EXCERPT: To receive the knowledge . . .
Romanov the Magician considered Vashti, the young girl who sought to learn the dark arts from him. He frowned. “I grow annoyed at this foolishness. The night is still young, not unlike yourself. I’m sure that you can yet find your way home by the light of the moon.”
No! It couldn’t end before it had even begun! Vashti thought quickly. “A test, then! Set me some task to accomplish that will prove I’m worthy to apprentice to you!”
Romanov sighed at the girl’s stubborn persistence. How could he rid himself of her?
“If I set such a task, you’ll agree to abide by its stipulations?’

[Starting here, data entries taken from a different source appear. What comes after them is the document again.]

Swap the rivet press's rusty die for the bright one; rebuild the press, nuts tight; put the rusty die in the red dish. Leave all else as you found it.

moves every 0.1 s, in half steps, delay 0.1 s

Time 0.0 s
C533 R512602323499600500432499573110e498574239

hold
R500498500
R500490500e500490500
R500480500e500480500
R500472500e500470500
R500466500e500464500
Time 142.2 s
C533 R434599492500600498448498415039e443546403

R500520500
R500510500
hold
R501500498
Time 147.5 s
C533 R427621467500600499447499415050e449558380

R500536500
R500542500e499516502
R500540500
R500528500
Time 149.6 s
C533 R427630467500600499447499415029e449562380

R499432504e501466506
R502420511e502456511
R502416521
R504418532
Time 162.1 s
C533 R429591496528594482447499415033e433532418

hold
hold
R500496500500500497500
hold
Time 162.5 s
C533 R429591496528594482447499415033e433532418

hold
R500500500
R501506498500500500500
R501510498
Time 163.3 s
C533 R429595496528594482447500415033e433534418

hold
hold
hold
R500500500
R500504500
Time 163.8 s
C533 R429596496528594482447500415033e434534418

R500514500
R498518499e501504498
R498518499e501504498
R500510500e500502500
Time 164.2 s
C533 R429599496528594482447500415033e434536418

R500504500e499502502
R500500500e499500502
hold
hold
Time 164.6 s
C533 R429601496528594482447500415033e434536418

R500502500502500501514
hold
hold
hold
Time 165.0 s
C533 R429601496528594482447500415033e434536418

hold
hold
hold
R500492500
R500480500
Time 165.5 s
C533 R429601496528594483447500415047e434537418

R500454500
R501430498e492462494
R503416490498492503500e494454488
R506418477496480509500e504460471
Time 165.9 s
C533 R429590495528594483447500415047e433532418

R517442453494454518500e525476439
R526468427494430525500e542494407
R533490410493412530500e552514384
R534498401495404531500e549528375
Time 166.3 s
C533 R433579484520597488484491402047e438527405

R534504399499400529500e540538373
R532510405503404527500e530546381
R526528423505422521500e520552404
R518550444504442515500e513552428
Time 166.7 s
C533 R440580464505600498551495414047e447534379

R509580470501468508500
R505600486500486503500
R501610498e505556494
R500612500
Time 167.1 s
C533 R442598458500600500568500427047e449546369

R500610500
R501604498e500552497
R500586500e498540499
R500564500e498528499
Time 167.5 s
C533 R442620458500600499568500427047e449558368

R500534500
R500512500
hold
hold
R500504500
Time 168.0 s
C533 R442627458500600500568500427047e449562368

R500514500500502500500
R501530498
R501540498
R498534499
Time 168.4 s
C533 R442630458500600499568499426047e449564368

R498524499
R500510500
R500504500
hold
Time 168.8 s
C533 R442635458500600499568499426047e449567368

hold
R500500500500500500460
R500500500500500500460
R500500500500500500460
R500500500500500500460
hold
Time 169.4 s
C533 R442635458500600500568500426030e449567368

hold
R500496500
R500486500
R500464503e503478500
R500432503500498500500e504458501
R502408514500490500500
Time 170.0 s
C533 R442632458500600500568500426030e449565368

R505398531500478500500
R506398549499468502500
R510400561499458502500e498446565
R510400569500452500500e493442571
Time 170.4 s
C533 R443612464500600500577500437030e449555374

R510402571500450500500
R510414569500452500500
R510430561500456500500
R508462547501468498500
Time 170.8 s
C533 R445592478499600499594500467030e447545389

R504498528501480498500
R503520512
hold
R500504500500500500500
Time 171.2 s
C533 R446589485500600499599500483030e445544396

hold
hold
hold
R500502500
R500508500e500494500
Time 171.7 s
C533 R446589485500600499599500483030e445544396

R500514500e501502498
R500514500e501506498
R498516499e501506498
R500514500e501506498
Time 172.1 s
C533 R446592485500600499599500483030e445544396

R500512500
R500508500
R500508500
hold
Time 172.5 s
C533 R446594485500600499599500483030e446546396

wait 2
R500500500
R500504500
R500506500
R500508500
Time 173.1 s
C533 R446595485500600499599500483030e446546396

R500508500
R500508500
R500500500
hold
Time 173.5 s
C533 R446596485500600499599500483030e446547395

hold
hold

“I would like to hear them first.”
Romanov shook his head. “You’re the supplicant, the seeker of knowledge – you’re not in the position to debate. Agree to the conditions I set forth, or abandon your desire to learn the magical paths. You can go back to the village and wive the blacksmith’s son.”
Or, if I agree, and I complete the task, I can come back to you. Vashti nodded assent.
“If you fail this test, you’ll accept it as true proof, not that you’re incapable of learning the hidden ways, but that you’re not destined to learn them from me. What say you?”
What choice did she have? Vashti took a deep breath. “I agree, Romanov.”
“Then hear your task. Go to the oak grove – I’m sure you’re familiar with it?”
Romanov knew that the grove was a favorite haunt of the youths and maidens of the countryside, when they sought a moment’s privacy. A kind of mystery still clung to the place, and drew them to it, although the holy rites that had once been performed beneath the boughs were unknown to them.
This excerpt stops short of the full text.